The Commission is reviewing eight green hydrogen projects with decisions expected this year under the umbrella of Important Projects of Common European Interest (IPCEI). The most ambitious is the ‘Silver Frog’ project which, with an investment of €12-15bn, would produce 800,000t/year of green hydrogen over eight years. This would be transported by gas pipelines to manufacturing facilities in Europe. Estimates by trade association SolarPower Europe say it could cut out 8m t/year of CO2 emissions. The partners propose to build a 2GW solar module factory to deploy 10GW of renewable energy generation capacity, including wind power.
‘The Silver Frog project reveals how solar can facilitate the development of renewable hydrogen,’ says Walburga Hemetsberger, CEO of SolarPower Europe. ‘Further, this project’s emphasis on the integration of PV manufacturing facilities sends a strong signal to the Commission that any discussions surrounding renewable hydrogen will require a robust renewable industrial strategy.’
If public policy supports the much needed early deployments of electrolysers and fuel cells, Reichelstein says his projections indicate that green hydrogen could be positioned competitively within the coming decade. Van der Toorn agrees: ‘Given the momentum hydrogen is gaining these days, ten years seems to be a long time – just look at the solar, wind or mobile phone industries.’
Hydrogen fuel cells have some advantages over pure battery power, including much shorter refuelling times and the ability to heat the vehicle without reducing range. Some car manufacturers have embraced the technology, such as BMW, which is expected to launch its next-generation hydrogen car, based on its popular X5 SUV, in 2022. Jürgen Guldner, BMW’s VP for hydrogen and fuel cell tech, has said that fuel cells could help convert all BMW cars to zero emissions over the next two decades; and that prices could be comparable with petrol and diesel equivalents in five years.
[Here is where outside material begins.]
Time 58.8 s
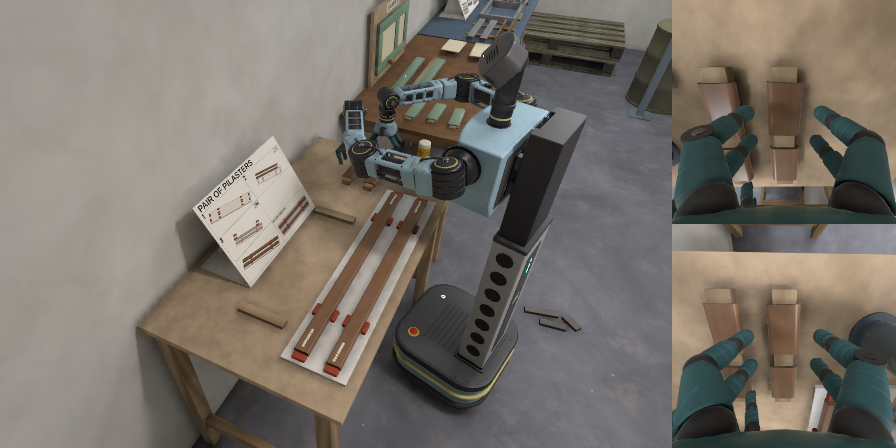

However, while hydrogen infrastructure is growing, it is still limited, according to E4Tech’s Fuel Cell Industry Review 2019 (fuelcellindustryreview.com/). In 2019, refuelling infrastructure grew in all the main early adopter regions, including Japan, Korea, California, China and Germany. But the roll-out varies by region. In Germany, one hydrogen fuelling station serves fewer than 10 cars on average. In the US and Korea, this figure is about 130. Some stations in California are visited so frequently that they can run out of hydrogen and need to be upgraded.
Image: The BMW i Hydrogen NEXT will be propelled by the fifth generation e-machine, which will first be launched in the BMW iX3. The peak power battery located above the e-drive unit can supply boost power for additional dynamics which can be required when overtaking. The total system output is 275 kW.